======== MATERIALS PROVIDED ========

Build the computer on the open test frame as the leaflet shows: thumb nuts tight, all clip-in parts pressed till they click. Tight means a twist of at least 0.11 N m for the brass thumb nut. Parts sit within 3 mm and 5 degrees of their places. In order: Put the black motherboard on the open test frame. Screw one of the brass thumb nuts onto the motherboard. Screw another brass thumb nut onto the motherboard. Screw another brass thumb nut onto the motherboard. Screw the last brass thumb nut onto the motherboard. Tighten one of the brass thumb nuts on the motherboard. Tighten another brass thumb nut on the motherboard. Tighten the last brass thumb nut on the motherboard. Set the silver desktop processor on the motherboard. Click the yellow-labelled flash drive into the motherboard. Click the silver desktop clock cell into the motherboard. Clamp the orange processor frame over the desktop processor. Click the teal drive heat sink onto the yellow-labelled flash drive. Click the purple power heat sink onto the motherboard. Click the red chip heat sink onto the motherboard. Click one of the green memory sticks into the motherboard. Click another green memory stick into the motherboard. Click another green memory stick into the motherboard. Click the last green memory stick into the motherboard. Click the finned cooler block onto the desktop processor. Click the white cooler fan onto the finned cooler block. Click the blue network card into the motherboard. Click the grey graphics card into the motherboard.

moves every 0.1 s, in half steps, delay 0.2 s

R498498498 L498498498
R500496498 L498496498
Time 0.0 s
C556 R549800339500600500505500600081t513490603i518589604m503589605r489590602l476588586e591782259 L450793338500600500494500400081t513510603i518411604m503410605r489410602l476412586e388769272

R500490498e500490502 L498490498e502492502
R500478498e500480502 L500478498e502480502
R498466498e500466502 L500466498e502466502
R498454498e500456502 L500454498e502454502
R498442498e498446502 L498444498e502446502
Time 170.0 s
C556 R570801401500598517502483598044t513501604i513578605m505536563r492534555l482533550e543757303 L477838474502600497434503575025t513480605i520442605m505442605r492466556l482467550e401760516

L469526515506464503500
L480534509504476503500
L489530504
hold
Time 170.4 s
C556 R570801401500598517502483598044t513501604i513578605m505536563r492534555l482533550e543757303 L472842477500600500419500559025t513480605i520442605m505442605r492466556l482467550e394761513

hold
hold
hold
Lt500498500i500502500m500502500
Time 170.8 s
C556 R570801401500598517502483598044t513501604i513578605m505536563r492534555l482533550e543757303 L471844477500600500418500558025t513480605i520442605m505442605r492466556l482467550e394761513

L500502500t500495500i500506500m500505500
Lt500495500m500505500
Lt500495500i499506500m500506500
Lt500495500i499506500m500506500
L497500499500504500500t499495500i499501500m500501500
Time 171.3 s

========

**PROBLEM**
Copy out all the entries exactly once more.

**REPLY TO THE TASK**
Build the computer on the open test frame as the leaflet shows: thumb nuts tight, all clip-in parts pressed till they click. Tight means a twist of at least 0.11 N m for the brass thumb nut. Parts sit within 3 mm and 5 degrees of their places. In order: Put the black motherboard on the open test frame. Screw one of the brass thumb nuts onto the motherboard. Screw another brass thumb nut onto the motherboard. Screw another brass thumb nut onto the motherboard. Screw the last brass thumb nut onto the motherboard. Tighten one of the brass thumb nuts on the motherboard. Tighten another brass thumb nut on the motherboard. Tighten the last brass thumb nut on the motherboard. Set the silver desktop processor on the motherboard. Click the yellow-labelled flash drive into the motherboard. Click the silver desktop clock cell into the motherboard. Clamp the orange processor frame over the desktop processor. Click the teal drive heat sink onto the yellow-labelled flash drive. Click the purple power heat sink onto the motherboard. Click the red chip heat sink onto the motherboard. Click one of the green memory sticks into the motherboard. Click another green memory stick into the motherboard. Click another green memory stick into the motherboard. Click the last green memory stick into the motherboard. Click the finned cooler block onto the desktop processor. Click the white cooler fan onto the finned cooler block. Click the blue network card into the motherboard. Click the grey graphics card into the motherboard.

moves every 0.1 s, in half steps, delay 0.2 s

R498498498 L498498498
R500496498 L498496498
Time 0.0 s
C556 R549800339500600500505500600081t513490603i518589604m503589605r489590602l476588586e591782259 L450793338500600500494500400081t513510603i518411604m503410605r489410602l476412586e388769272

R500490498e500490502 L498490498e502492502
R500478498e500480502 L500478498e502480502
R498466498e500466502 L500466498e502466502
R498454498e500456502 L500454498e502454502
R498442498e498446502 L498444498e502446502
Time 170.0 s
C556 R570801401500598517502483598044t513501604i513578605m505536563r492534555l482533550e543757303 L477838474502600497434503575025t513480605i520442605m505442605r492466556l482467550e401760516

L469526515506464503500
L480534509504476503500
L489530504
hold
Time 170.4 s
C556 R570801401500598517502483598044t513501604i513578605m505536563r492534555l482533550e543757303 L472842477500600500419500559025t513480605i520442605m505442605r492466556l482467550e394761513

hold
hold
hold
Lt500498500i500502500m500502500
Time 170.8 s
C556 R570801401500598517502483598044t513501604i513578605m505536563r492534555l482533550e543757303 L471844477500600500418500558025t513480605i520442605m505442605r492466556l482467550e394761513

L500502500t500495500i500506500m500505500
Lt500495500m500505500
Lt500495500i499506500m500506500
Lt500495500i499506500m500506500
L497500499500504500500t499495500i499501500m500501500
Time 171.3 s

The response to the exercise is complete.